- Born: Athanassios Spyridon Fokas 30 June 1952 (age 74) Cefalonia, Greece
- Education: Imperial College (B.S., 1975); Caltech (Ph.D., 1979); University of Miami School of Medicine (M.D., 1986);
- Known for: Fokas method Calogero–Degasperis–Fokas equation Fokas–Lenells equation
- Awards: Naylor Prize Aristeion Prize in Sciences of the Academy of Athens (2004) New Year's list of honours (2005) of the President of the Hellenic Republic Commander of the Order of the Phoenix (2005) Professorial Fellow of Clare Hall (2005) Aristeion Prize of the Bodossaki Foundation jointly with D. Christodoulou (2006) Guggenheim Fellowship (2009) Fellow of the European Academy of Sciences (2010) Honorary Doctorate of Sciences – Technical University of Crete (2004) Honorary Doctorate of Mathematics – University of Patras (2004) Honorary Doctorate of Applied Mathematics and Physical Sciences – Technical University of Athens (2005) Honorary Doctorate in Mathematics – University of Athens (2006) Honorary Doctorate of Computer Engineering and Telecommunications – University of Western Macedonia (2007) Honorary Doctorate in Material Science – University of Ioannina (2012) Honorary Doctorate in Electrical and Computer Engineering – Democritus University (2018)
- Scientific career
- Fields: Mathematics Engineering Medicine
- Workplaces: Clarkson University Imperial College London University of Cambridge University of Southern California
- Doctoral advisor: Paco Axel Lagerstrom

= Athanassios Fokas =

Greek mathematician (born 1952)

Athanassios Spyridon Fokas (Αθανάσιος Σπυρίδων Φωκάς; born 30 June 1952) is a United Kingdom–based Greek academic, educator and scientist, with degrees in Aeronautical Engineering and Medicine. Since 2002, he is Professor of Nonlinear Mathematical Science in the
Department of Applied Mathematics and Theoretical Physics (DAMTP) at the University of Cambridge.

==Education==
Fokas earned a BS in Aeronautics from Imperial College in 1975 and a PhD in Applied mathematics from Caltech in 1979. His dissertation, Invariants, Lie-Backlund Operators and Backlund Transformations, was written under the direction of Paco Axel Lagerstrom. He subsequently attended the Miller School of Medicine at the University of Miami, earning his medical degree in 1986.

==Career==
After medical school, Fokas was appointed Professor and Chair of the Department of Mathematics and Computer Science at Clarkson University in 1986. From there, he moved to Imperial College in 1996 to a Chair of Applied Mathematics. Since 2002, he holds the Professorship of Nonlinear Mathematical Science (2000) in the Department of Applied Mathematics and Theoretical Physics at the University of Cambridge, a professorship established in the year 2000 for a single tenure. He was elected a Member of the Academy of Athens in 2004 and a professorial fellow of Clare Hall, Cambridge in 2005.

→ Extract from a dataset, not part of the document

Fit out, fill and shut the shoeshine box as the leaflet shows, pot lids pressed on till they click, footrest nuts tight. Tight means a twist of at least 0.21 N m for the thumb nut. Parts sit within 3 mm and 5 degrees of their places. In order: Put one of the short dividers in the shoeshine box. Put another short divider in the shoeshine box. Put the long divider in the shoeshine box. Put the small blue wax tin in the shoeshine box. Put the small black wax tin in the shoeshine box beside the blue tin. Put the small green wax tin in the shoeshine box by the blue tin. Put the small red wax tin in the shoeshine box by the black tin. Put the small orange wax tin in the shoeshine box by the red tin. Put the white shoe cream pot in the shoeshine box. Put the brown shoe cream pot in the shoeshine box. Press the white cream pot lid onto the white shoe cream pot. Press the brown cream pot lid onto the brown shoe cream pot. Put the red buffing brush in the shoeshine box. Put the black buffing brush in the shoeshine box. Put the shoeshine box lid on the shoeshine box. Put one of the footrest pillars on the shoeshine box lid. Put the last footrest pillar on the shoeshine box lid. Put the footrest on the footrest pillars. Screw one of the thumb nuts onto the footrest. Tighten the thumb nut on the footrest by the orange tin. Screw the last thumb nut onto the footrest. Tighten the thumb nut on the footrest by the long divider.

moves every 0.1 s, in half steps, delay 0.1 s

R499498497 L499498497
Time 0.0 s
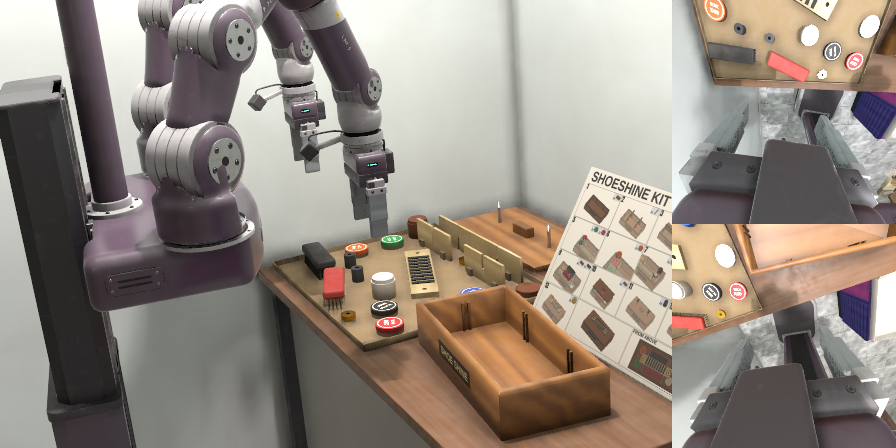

===Research contributions===
Fokas has written about symmetries, integrable nonlinear PDEs, Painlevé equations and random matrices, models for leukemia and protein folding, electro-magneto-enchephalography, nuclear imaging, and relativistic gravity. Also, he has introduced a new method for solving boundary value problems known as the Fokas method.

I. M. Gelfand, a mathematician, who has also written about biology, in the citation for the Aristeion prize, wrote Fokas is now a very rare example of a scientist in the style of the Renaissance".

==Awards==
Fokas received the Naylor Prize from the London Mathematical Society in 2000. He was awarded a Guggenheim Fellowship (2009). He was awarded a Blaise Pascal Medal and elected to the Mathematics section of Academia Europaea in 2023. He was elected as a Fellow of the American Mathematical Society in the 2024 class of fellows.

==Personal life==
Fokas is married to Regina Karousou-Fokas with whom he has two children, Anastasia and Ioanna.

==Books==
- M J Ablowitz and A S Fokas, Complex Variables: Introduction and Applications, Cambridge University Press, second edition (2003)
- A S Fokas, A R Its, A A Kapaev and V Yu Novokshenov, Painlevé Transcendents: A Riemann-Hilbert Approach, AMS (2006)
- A S Fokas, A Unified Approach to Boundary Value Problems , CBMS-SIAM (2008)
- A S Fokas and B. Pelloni, eds, Unified Transform for Boundary Value Problems: Applications and advances, SIAM (2015).